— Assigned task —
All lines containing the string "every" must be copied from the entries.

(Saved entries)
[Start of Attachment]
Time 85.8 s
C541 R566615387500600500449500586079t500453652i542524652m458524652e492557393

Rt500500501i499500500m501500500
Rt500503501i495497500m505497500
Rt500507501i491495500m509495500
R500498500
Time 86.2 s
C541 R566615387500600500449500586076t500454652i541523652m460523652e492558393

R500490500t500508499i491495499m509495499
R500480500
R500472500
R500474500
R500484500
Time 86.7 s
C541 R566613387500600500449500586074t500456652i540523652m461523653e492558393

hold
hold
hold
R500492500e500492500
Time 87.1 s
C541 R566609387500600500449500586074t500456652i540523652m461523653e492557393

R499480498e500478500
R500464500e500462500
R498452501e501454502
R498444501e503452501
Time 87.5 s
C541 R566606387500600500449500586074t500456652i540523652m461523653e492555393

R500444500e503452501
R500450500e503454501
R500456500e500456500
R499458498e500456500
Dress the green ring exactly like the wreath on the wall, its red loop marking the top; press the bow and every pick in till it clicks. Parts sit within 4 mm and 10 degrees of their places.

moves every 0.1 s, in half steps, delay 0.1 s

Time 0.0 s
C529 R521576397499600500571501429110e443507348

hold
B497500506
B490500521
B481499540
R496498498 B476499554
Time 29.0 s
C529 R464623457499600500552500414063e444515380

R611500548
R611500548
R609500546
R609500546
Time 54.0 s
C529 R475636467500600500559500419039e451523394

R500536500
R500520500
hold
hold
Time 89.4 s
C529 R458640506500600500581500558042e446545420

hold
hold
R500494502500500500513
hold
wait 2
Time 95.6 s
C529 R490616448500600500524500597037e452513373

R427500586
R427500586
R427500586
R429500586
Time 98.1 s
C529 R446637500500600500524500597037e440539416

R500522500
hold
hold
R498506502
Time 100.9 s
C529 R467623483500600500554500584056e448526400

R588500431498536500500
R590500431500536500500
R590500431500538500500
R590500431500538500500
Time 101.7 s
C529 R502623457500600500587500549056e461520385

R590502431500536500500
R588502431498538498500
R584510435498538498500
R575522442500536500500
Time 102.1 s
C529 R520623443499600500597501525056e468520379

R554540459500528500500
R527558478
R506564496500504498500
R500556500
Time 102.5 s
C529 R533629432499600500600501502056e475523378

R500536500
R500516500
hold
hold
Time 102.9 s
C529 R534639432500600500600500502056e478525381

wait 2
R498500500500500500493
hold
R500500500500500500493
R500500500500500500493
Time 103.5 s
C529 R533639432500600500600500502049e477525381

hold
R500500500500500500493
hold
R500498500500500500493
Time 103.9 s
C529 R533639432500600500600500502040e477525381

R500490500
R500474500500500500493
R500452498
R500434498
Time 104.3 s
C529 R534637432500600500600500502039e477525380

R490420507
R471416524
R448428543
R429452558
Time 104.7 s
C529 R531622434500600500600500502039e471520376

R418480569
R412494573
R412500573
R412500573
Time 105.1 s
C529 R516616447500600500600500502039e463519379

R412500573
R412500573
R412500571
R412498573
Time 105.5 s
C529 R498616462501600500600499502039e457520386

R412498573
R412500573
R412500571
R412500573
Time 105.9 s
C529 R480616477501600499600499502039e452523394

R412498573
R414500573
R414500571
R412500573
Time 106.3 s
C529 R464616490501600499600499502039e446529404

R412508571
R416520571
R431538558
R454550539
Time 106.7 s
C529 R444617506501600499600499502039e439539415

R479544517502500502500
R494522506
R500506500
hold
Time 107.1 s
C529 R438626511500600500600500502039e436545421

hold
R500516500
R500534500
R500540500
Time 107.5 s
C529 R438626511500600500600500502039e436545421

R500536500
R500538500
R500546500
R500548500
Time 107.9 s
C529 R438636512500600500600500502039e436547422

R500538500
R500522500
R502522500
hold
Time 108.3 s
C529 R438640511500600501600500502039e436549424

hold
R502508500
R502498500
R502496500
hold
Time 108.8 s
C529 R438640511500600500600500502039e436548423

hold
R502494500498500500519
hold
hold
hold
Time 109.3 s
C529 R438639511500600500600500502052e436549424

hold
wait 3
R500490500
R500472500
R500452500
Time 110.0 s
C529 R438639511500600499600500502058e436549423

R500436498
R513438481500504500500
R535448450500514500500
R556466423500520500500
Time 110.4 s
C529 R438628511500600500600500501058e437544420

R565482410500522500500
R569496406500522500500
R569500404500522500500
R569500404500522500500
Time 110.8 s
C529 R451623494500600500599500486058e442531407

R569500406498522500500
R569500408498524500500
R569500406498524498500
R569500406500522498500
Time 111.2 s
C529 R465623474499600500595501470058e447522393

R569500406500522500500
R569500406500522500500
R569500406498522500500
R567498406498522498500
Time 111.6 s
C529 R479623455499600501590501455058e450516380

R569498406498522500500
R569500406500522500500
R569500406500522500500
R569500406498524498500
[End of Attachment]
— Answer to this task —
Dress the green ring exactly like the wreath on the wall, its red loop marking the top; press the bow and every pick in till it clicks. Parts sit within 4 mm and 10 degrees of their places.
moves every 0.1 s, in half steps, delay 0.1 s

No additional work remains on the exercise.